Nevertheless, the Euro crisis has exposed the limited problem-solving capacities of the EU when it comes to macroeconomic, fiscal, security, and social policy.
Problem solving capacity in a multilevel polity
This has led some scholars, such as Fritz Scharpf, to argue that the member-states of the EMU are stuck in the worst of all worlds: nether national nor European policymakers have the problem-solving capacity to deal with important policy problems.
In particular, they do not have the effective capacity to assert control over financial-capital markets (such as a fully fledged banking-capital market union).
Does the Euro crisis illustrate this loss of effective problem-solving capacity in a multi-level polity?

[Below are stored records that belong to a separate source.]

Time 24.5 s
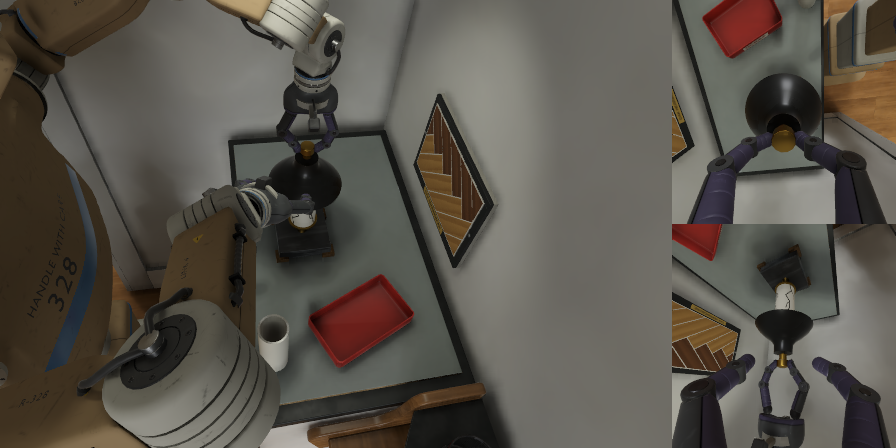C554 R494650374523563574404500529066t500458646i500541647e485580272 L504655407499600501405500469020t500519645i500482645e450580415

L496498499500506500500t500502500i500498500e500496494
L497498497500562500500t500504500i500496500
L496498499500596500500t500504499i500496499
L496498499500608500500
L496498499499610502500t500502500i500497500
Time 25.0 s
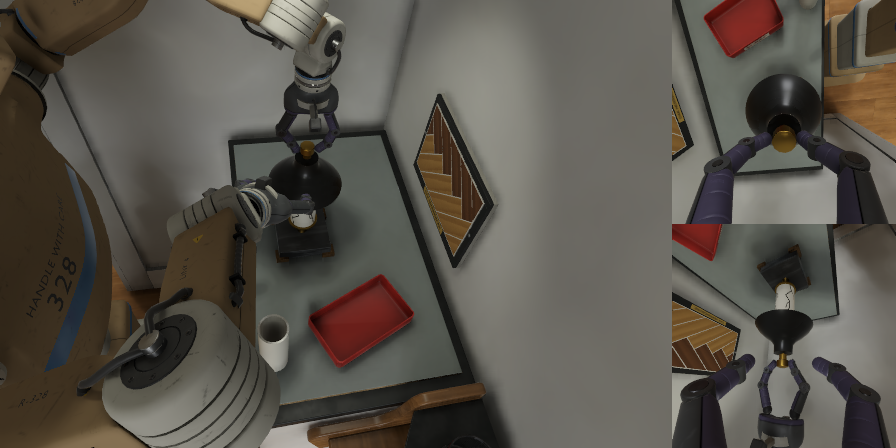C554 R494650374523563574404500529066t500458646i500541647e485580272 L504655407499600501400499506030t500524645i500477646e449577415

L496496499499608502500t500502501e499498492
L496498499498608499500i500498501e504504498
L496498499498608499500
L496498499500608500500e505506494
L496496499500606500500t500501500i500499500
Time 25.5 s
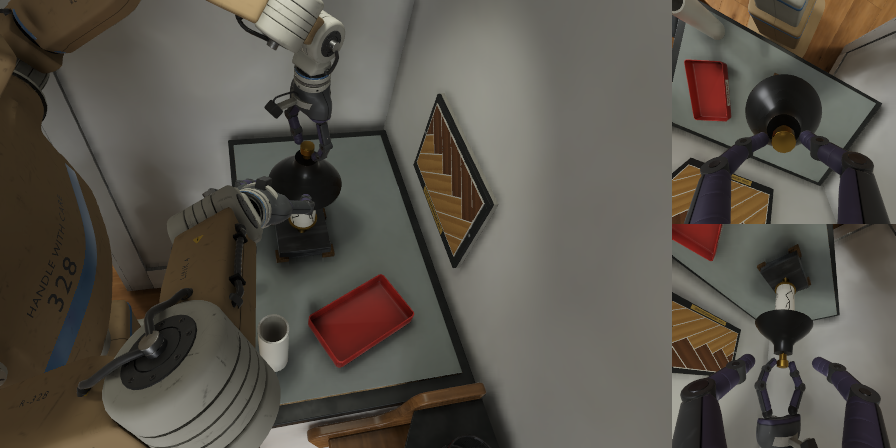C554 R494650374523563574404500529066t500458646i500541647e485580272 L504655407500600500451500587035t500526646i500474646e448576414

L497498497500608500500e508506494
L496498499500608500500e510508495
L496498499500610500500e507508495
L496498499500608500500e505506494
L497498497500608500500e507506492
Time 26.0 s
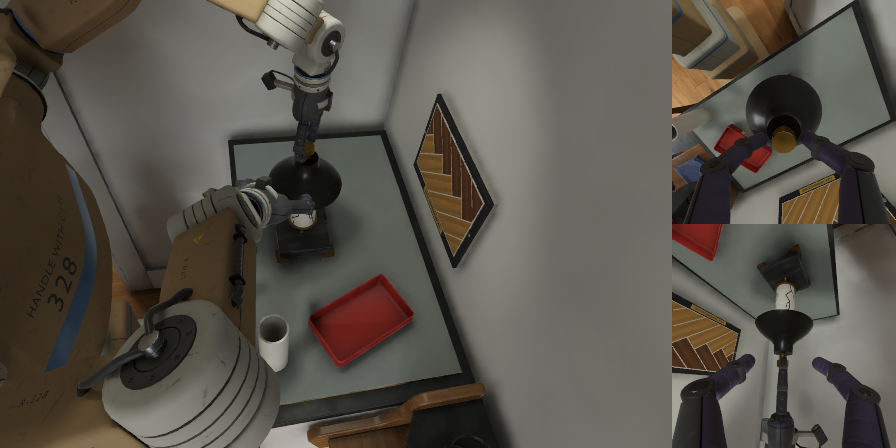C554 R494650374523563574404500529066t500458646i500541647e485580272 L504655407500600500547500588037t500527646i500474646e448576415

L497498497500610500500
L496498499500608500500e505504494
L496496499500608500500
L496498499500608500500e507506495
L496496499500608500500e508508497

What has been the response?
When political scientists refer to the effectiveness of national governments in the EU, they are referring to the problem-solving capacities of the political system to deal with problems that arise from market liberalisation.
These are problem solving capacities typically associated with the social state.

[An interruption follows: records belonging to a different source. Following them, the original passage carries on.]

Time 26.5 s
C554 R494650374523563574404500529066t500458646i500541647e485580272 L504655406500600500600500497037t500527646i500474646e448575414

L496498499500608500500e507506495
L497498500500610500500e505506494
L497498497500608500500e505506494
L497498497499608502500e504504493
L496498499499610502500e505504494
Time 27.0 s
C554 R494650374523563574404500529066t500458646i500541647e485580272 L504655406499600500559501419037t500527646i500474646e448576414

Effective governments are those that are perceived to manage/regulate the economy efficiently and deliver public goods typically associated with the social state. The capacity to raise tax revenue is the fundamental characteristic of how contemporary democracies manage capitalist markets. Weak states struggle to raise revenue and provide services.
The simplest way to measure the role of the state in the economy is to look at the total amount of taxes relative to national income. The figure below shows the total amount of taxes as a percentage of national income in Sweden, France, Britain and the USA.
Prior to WW1 the state had no real role in economic and social life. With taxes equivalent to 7-8 per cent of national income, the state could just about manage those “regal” functions of managing a police force and an army.
The state existed to maintain social order and defend property rights.
Between 1920-1980 the share of national income that rich countries began to devote to social spending grew substantially. It increased by more than a factor of 5 in Nordic countries. But between 1980-2010 the tax share stabilized almost everywhere. The EU consolidated during this period also, but never developed tax revenue raising capacity.
Positive and negative integration.
One way to think about this is to distinguish between positive and negative integration. Positive integration refers to those market correcting mechanisms of political intervention, whereas negative integration refers to market making mechanisms of economic integration.
In the context of the EU, market correcting requires political agreement on contested social and economic policies in the Council (what many refer to as “Social Europe”), whereas the latter relies on regulatory policies and judicial activism (market liberalization). In simple terms, the former requires institution building, the latter liberalisation.
The EU is very effective at negative integration, not positive integration.
Product regulation: race-to-the-top
Think about the economics of European integration in terms of product market competition.
National “product regulations” may not be affected by negative integration, and under certain conditions, can lead to a race to the top, rather than a race to the bottom. National regulations may actually serve as a certificate of superior product quality, such as the Denominación de Origen (DO) for Spanish wine.
Hence, some policy fields are immune from the “deregulatory” pressure associated with European market integration, particularly those policy areas with high political salience. For example, research suggests that environmental protection and superior quality standards tend not to lead to regulatory competition among states.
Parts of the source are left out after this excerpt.